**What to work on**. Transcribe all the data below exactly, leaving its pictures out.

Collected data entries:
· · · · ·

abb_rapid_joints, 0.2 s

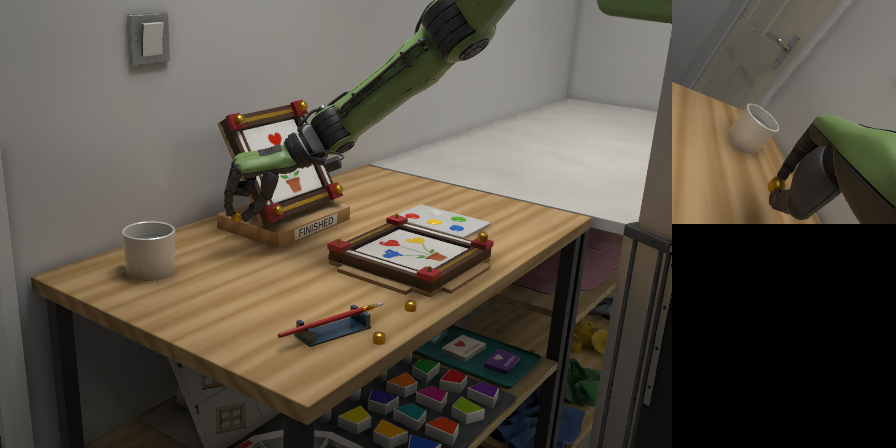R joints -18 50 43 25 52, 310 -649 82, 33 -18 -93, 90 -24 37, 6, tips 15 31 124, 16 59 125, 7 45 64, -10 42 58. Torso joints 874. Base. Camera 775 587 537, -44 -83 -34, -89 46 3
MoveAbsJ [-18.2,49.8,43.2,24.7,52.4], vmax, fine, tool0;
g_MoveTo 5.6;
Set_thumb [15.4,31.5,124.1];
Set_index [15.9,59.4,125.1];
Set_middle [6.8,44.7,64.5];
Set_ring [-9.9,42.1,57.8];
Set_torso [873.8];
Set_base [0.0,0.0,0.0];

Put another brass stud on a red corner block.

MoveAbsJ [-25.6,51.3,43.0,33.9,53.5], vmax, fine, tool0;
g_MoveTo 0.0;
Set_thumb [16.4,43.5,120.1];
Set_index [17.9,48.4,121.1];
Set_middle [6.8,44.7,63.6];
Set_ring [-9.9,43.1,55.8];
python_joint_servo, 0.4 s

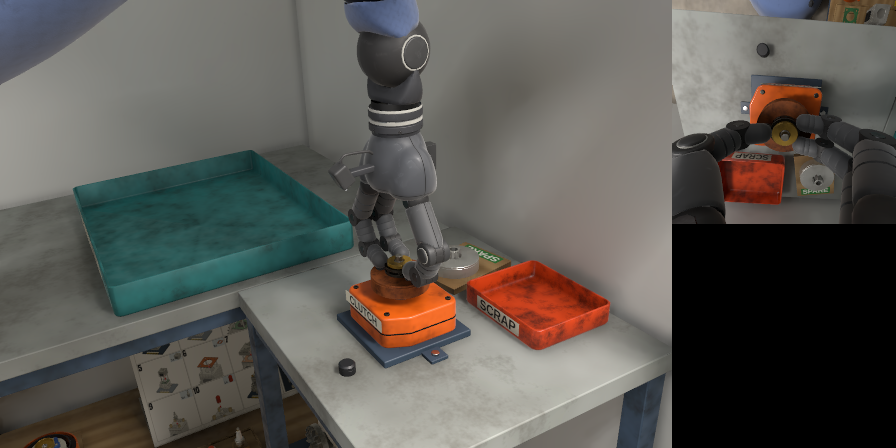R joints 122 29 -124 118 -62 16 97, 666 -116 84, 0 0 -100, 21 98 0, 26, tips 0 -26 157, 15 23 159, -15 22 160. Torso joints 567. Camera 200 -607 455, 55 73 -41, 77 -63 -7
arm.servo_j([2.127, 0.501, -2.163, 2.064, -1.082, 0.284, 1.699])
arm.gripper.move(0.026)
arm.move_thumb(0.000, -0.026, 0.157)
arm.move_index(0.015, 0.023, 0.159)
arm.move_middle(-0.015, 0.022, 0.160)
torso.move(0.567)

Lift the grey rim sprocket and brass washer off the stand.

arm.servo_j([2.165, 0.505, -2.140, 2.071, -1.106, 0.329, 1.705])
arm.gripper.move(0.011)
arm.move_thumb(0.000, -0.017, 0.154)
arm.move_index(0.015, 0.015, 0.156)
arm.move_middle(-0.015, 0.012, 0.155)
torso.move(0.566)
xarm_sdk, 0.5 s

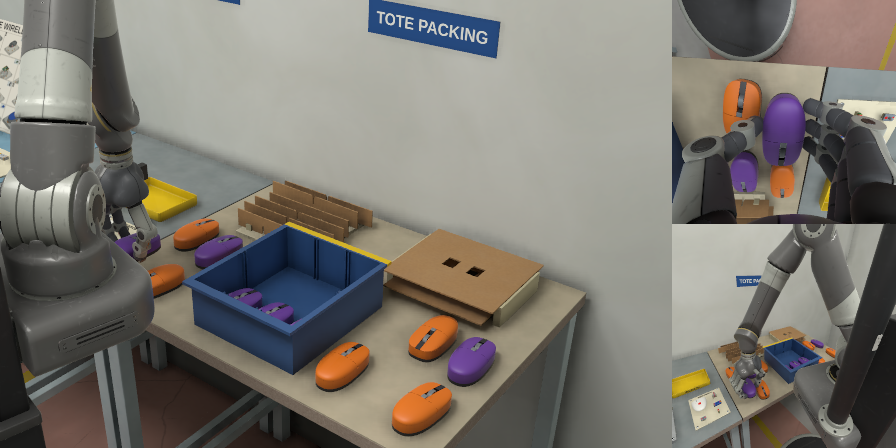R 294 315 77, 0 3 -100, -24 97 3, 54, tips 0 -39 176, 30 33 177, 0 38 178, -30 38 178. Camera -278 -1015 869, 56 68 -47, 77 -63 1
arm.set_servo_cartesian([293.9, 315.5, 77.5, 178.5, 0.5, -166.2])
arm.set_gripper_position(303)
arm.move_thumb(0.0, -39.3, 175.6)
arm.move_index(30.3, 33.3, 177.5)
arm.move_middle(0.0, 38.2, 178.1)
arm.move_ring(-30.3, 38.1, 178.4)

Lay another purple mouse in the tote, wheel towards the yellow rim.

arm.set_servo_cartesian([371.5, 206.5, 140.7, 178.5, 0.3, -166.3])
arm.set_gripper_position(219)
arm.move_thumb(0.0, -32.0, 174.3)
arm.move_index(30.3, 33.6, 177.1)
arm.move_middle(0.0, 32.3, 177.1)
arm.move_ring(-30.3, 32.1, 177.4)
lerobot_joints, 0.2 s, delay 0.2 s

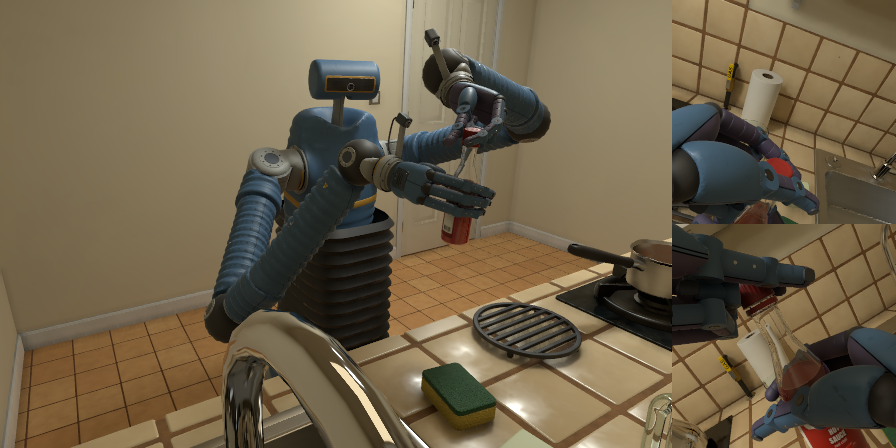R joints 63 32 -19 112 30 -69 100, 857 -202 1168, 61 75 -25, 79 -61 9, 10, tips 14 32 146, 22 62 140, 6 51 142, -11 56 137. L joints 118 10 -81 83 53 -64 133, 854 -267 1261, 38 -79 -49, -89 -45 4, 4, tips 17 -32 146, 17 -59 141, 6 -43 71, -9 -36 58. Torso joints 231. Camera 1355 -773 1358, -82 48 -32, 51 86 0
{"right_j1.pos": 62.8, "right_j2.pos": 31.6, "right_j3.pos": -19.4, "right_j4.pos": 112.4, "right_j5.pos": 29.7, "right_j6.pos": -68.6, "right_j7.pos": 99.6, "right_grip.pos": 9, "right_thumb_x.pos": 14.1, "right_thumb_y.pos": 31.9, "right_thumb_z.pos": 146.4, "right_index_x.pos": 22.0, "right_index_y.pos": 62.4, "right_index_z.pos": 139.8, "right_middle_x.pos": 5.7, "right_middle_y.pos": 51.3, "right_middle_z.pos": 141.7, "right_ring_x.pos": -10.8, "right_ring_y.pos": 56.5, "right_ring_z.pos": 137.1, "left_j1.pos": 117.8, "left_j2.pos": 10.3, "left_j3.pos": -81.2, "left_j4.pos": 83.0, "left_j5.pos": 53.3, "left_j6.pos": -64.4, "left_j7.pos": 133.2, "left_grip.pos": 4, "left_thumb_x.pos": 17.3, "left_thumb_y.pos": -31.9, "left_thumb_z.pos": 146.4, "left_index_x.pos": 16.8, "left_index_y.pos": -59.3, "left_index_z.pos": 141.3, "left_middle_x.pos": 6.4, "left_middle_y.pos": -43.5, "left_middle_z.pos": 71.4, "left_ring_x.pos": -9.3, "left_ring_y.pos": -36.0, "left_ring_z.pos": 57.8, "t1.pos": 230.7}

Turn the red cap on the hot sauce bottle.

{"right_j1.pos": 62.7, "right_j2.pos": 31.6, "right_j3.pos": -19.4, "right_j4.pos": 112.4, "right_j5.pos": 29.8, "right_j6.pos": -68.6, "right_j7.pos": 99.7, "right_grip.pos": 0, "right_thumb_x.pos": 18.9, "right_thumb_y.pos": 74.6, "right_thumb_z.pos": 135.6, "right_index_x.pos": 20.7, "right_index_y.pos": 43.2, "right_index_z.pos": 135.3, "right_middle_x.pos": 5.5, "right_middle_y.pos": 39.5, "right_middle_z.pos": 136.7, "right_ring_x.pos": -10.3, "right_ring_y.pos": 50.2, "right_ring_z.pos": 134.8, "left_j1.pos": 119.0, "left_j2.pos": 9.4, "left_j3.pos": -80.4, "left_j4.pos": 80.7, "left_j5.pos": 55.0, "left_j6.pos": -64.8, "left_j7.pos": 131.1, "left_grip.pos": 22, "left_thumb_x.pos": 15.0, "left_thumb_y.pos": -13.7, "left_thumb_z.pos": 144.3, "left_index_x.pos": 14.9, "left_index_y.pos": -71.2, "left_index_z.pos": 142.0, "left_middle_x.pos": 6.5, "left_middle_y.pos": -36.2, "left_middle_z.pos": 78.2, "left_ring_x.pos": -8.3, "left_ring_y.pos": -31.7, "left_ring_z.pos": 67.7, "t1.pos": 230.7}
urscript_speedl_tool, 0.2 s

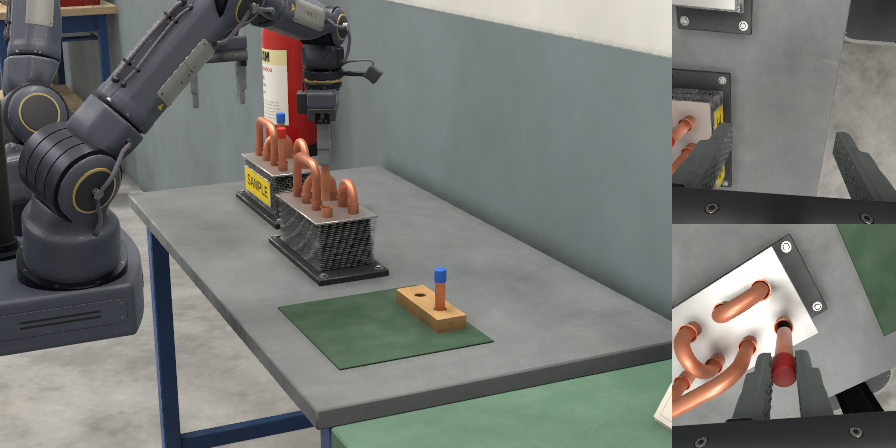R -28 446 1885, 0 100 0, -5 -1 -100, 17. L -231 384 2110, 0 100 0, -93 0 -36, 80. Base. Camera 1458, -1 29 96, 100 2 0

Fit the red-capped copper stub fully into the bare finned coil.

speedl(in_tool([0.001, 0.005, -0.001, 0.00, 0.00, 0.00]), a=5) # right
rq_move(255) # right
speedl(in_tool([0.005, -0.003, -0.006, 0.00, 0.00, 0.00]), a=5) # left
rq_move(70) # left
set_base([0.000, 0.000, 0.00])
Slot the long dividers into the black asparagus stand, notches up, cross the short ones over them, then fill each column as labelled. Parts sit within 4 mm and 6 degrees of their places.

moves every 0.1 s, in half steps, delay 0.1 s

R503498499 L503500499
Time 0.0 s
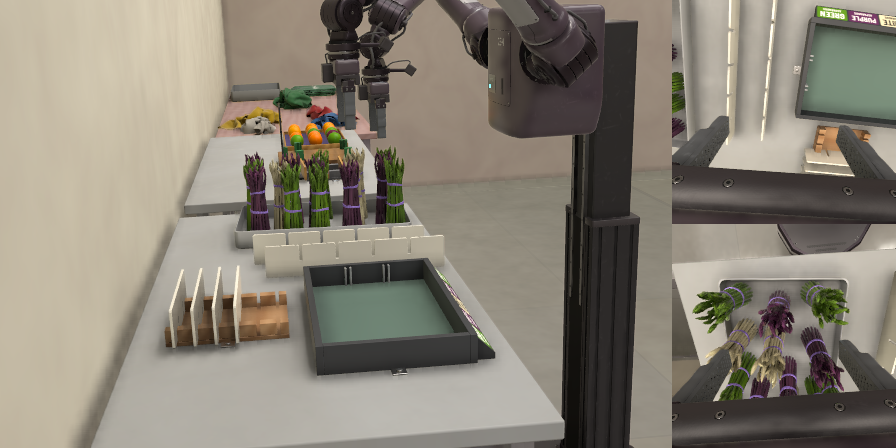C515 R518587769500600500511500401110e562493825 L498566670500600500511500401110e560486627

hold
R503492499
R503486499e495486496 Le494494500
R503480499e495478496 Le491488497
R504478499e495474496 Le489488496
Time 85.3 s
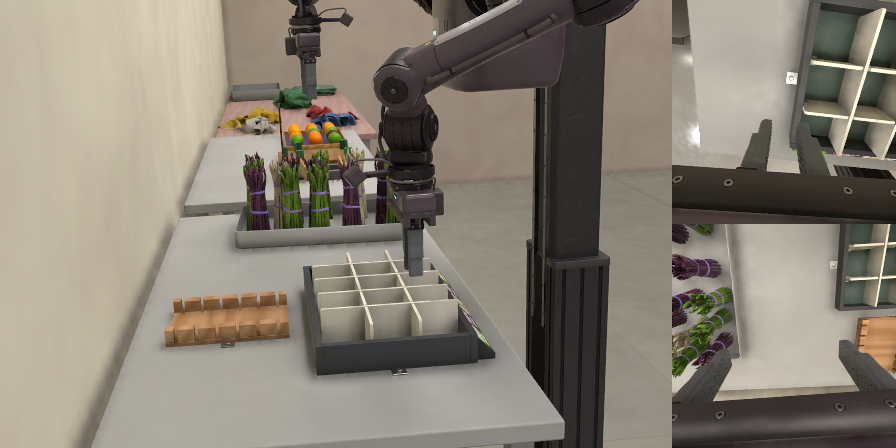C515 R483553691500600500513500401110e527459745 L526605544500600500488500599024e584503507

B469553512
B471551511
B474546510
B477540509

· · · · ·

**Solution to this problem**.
abb_rapid_joints, 0.2 s

R joints -18 50 43 25 52, 310 -649 82, 33 -18 -93, 90 -24 37, 6, tips 15 31 124, 16 59 125, 7 45 64, -10 42 58. Torso joints 874. Base. Camera 775 587 537, -44 -83 -34, -89 46 3
MoveAbsJ [-18.2,49.8,43.2,24.7,52.4], vmax, fine, tool0;
g_MoveTo 5.6;
Set_thumb [15.4,31.5,124.1];
Set_index [15.9,59.4,125.1];
Set_middle [6.8,44.7,64.5];
Set_ring [-9.9,42.1,57.8];
Set_torso [873.8];
Set_base [0.0,0.0,0.0];

Put another brass stud on a red corner block.

MoveAbsJ [-25.6,51.3,43.0,33.9,53.5], vmax, fine, tool0;
g_MoveTo 0.0;
Set_thumb [16.4,43.5,120.1];
Set_index [17.9,48.4,121.1];
Set_middle [6.8,44.7,63.6];
Set_ring [-9.9,43.1,55.8];
python_joint_servo, 0.4 s

R joints 122 29 -124 118 -62 16 97, 666 -116 84, 0 0 -100, 21 98 0, 26, tips 0 -26 157, 15 23 159, -15 22 160. Torso joints 567. Camera 200 -607 455, 55 73 -41, 77 -63 -7
arm.servo_j([2.127, 0.501, -2.163, 2.064, -1.082, 0.284, 1.699])
arm.gripper.move(0.026)
arm.move_thumb(0.000, -0.026, 0.157)
arm.move_index(0.015, 0.023, 0.159)
arm.move_middle(-0.015, 0.022, 0.160)
torso.move(0.567)

Lift the grey rim sprocket and brass washer off the stand.

arm.servo_j([2.165, 0.505, -2.140, 2.071, -1.106, 0.329, 1.705])
arm.gripper.move(0.011)
arm.move_thumb(0.000, -0.017, 0.154)
arm.move_index(0.015, 0.015, 0.156)
arm.move_middle(-0.015, 0.012, 0.155)
torso.move(0.566)
xarm_sdk, 0.5 s

R 294 315 77, 0 3 -100, -24 97 3, 54, tips 0 -39 176, 30 33 177, 0 38 178, -30 38 178. Camera -278 -1015 869, 56 68 -47, 77 -63 1
arm.set_servo_cartesian([293.9, 315.5, 77.5, 178.5, 0.5, -166.2])
arm.set_gripper_position(303)
arm.move_thumb(0.0, -39.3, 175.6)
arm.move_index(30.3, 33.3, 177.5)
arm.move_middle(0.0, 38.2, 178.1)
arm.move_ring(-30.3, 38.1, 178.4)

Lay another purple mouse in the tote, wheel towards the yellow rim.

arm.set_servo_cartesian([371.5, 206.5, 140.7, 178.5, 0.3, -166.3])
arm.set_gripper_position(219)
arm.move_thumb(0.0, -32.0, 174.3)
arm.move_index(30.3, 33.6, 177.1)
arm.move_middle(0.0, 32.3, 177.1)
arm.move_ring(-30.3, 32.1, 177.4)
lerobot_joints, 0.2 s, delay 0.2 s

R joints 63 32 -19 112 30 -69 100, 857 -202 1168, 61 75 -25, 79 -61 9, 10, tips 14 32 146, 22 62 140, 6 51 142, -11 56 137. L joints 118 10 -81 83 53 -64 133, 854 -267 1261, 38 -79 -49, -89 -45 4, 4, tips 17 -32 146, 17 -59 141, 6 -43 71, -9 -36 58. Torso joints 231. Camera 1355 -773 1358, -82 48 -32, 51 86 0
{"right_j1.pos": 62.8, "right_j2.pos": 31.6, "right_j3.pos": -19.4, "right_j4.pos": 112.4, "right_j5.pos": 29.7, "right_j6.pos": -68.6, "right_j7.pos": 99.6, "right_grip.pos": 9, "right_thumb_x.pos": 14.1, "right_thumb_y.pos": 31.9, "right_thumb_z.pos": 146.4, "right_index_x.pos": 22.0, "right_index_y.pos": 62.4, "right_index_z.pos": 139.8, "right_middle_x.pos": 5.7, "right_middle_y.pos": 51.3, "right_middle_z.pos": 141.7, "right_ring_x.pos": -10.8, "right_ring_y.pos": 56.5, "right_ring_z.pos": 137.1, "left_j1.pos": 117.8, "left_j2.pos": 10.3, "left_j3.pos": -81.2, "left_j4.pos": 83.0, "left_j5.pos": 53.3, "left_j6.pos": -64.4, "left_j7.pos": 133.2, "left_grip.pos": 4, "left_thumb_x.pos": 17.3, "left_thumb_y.pos": -31.9, "left_thumb_z.pos": 146.4, "left_index_x.pos": 16.8, "left_index_y.pos": -59.3, "left_index_z.pos": 141.3, "left_middle_x.pos": 6.4, "left_middle_y.pos": -43.5, "left_middle_z.pos": 71.4, "left_ring_x.pos": -9.3, "left_ring_y.pos": -36.0, "left_ring_z.pos": 57.8, "t1.pos": 230.7}

Turn the red cap on the hot sauce bottle.

{"right_j1.pos": 62.7, "right_j2.pos": 31.6, "right_j3.pos": -19.4, "right_j4.pos": 112.4, "right_j5.pos": 29.8, "right_j6.pos": -68.6, "right_j7.pos": 99.7, "right_grip.pos": 0, "right_thumb_x.pos": 18.9, "right_thumb_y.pos": 74.6, "right_thumb_z.pos": 135.6, "right_index_x.pos": 20.7, "right_index_y.pos": 43.2, "right_index_z.pos": 135.3, "right_middle_x.pos": 5.5, "right_middle_y.pos": 39.5, "right_middle_z.pos": 136.7, "right_ring_x.pos": -10.3, "right_ring_y.pos": 50.2, "right_ring_z.pos": 134.8, "left_j1.pos": 119.0, "left_j2.pos": 9.4, "left_j3.pos": -80.4, "left_j4.pos": 80.7, "left_j5.pos": 55.0, "left_j6.pos": -64.8, "left_j7.pos": 131.1, "left_grip.pos": 22, "left_thumb_x.pos": 15.0, "left_thumb_y.pos": -13.7, "left_thumb_z.pos": 144.3, "left_index_x.pos": 14.9, "left_index_y.pos": -71.2, "left_index_z.pos": 142.0, "left_middle_x.pos": 6.5, "left_middle_y.pos": -36.2, "left_middle_z.pos": 78.2, "left_ring_x.pos": -8.3, "left_ring_y.pos": -31.7, "left_ring_z.pos": 67.7, "t1.pos": 230.7}
urscript_speedl_tool, 0.2 s

R -28 446 1885, 0 100 0, -5 -1 -100, 17. L -231 384 2110, 0 100 0, -93 0 -36, 80. Base. Camera 1458, -1 29 96, 100 2 0

Fit the red-capped copper stub fully into the bare finned coil.

speedl(in_tool([0.001, 0.005, -0.001, 0.00, 0.00, 0.00]), a=5) # right
rq_move(255) # right
speedl(in_tool([0.005, -0.003, -0.006, 0.00, 0.00, 0.00]), a=5) # left
rq_move(70) # left
set_base([0.000, 0.000, 0.00])
Slot the long dividers into the black asparagus stand, notches up, cross the short ones over them, then fill each column as labelled. Parts sit within 4 mm and 6 degrees of their places.

moves every 0.1 s, in half steps, delay 0.1 s

R503498499 L503500499
Time 0.0 s
C515 R518587769500600500511500401110e562493825 L498566670500600500511500401110e560486627

hold
R503492499
R503486499e495486496 Le494494500
R503480499e495478496 Le491488497
R504478499e495474496 Le489488496
Time 85.3 s
C515 R483553691500600500513500401110e527459745 L526605544500600500488500599024e584503507

B469553512
B471551511
B474546510
B477540509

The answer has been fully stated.